Compared with the amount of the preservative distributed to the vesicle membrane of Comparative Example 2 containing no component (A), the amount of the preservative distributed to the vesicle membrane of Example 3 was reduced by 19%, and the preservative in the aqueous phase was reduced. It was confirmed that the agent concentration was increasing. Therefore, it was found that the component (A) suppresses the distribution of the preservative to the vesicle membrane.
In Comparative Examples 3, 4, and 5, ultracentrifugation was performed under the same conditions as above, but the amount of solid content was only slightly separated.

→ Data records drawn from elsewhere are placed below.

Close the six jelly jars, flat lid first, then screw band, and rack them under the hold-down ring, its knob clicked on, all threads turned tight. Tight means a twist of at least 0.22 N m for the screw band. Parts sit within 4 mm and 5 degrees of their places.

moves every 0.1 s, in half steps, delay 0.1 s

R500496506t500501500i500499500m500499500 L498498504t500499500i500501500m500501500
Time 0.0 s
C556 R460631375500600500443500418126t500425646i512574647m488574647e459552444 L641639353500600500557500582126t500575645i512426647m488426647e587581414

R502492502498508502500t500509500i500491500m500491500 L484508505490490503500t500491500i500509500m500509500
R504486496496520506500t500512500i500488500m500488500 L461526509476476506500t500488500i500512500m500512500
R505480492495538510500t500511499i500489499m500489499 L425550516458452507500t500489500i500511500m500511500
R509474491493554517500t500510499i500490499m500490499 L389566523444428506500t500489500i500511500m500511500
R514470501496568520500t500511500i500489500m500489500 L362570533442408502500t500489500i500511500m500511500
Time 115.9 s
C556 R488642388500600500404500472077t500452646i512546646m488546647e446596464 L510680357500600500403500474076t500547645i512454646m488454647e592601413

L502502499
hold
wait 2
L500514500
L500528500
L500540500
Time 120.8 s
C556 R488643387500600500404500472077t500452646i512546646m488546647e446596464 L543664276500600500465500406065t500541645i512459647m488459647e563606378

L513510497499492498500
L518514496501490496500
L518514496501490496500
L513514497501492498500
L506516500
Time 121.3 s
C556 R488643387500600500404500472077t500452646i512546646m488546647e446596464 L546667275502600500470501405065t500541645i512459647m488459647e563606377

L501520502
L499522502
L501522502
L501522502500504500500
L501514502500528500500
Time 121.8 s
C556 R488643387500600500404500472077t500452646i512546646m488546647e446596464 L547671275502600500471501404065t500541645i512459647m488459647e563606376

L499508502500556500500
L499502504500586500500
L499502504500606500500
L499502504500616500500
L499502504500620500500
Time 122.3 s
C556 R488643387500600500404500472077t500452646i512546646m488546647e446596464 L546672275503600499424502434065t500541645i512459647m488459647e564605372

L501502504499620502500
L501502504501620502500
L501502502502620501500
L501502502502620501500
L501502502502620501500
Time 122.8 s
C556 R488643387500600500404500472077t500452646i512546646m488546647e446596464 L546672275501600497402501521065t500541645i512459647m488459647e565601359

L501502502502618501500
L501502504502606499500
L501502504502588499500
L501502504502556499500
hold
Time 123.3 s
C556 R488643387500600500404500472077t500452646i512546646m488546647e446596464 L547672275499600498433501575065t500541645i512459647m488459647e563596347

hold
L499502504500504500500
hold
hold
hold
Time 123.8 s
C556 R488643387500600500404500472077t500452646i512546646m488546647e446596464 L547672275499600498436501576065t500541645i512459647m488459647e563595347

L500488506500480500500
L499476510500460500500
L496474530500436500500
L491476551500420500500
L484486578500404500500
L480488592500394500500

(Vesicle confirmation test-1)
After storing Example 2 and Comparative Example 1 for 3 weeks, a sample was prepared by a freeze-breaking replica method, and the shape was observed with a transmission electron microscope (JEM-1010). As a result, FIGS. 1 (Example 2) and FIG. 2 As in (Comparative Example 1), the same vesicle structure was confirmed even after the addition of the component (A).

<Test Example 2>
(Preparation of Calcein-encapsulated vesicle preparation 1)
In order to examine the effect of the component (A) and the comparative component (A') on the vesicle membrane, the vesicle having the same composition as the vesicle preparation 1 was evaluated using a preparation in which calcein, which is a fluorescent substance, was encapsulated.
That is, a PBS buffer solution containing 75 mM calcein was added to a thin film prepared with the same composition as the above vesicle membrane (0.4 g of ceramide II, 0.25 g of cholesterol, 0.25 g of palmitic acid, and 0.1 g of cholesteryl sulfate). After peeling with a vortex mixer, it is irradiated with ultrasonic waves and thawed, and finally the calcein not contained in the vesicle is removed by an ultracentrifugator (Himac CS100GXII manufactured by Hitachi Koki Co., Ltd., rotor: S55A2 angle rotor, 150,000 xg). To obtain a vesicle preparation 1 in which calcein was encapsulated.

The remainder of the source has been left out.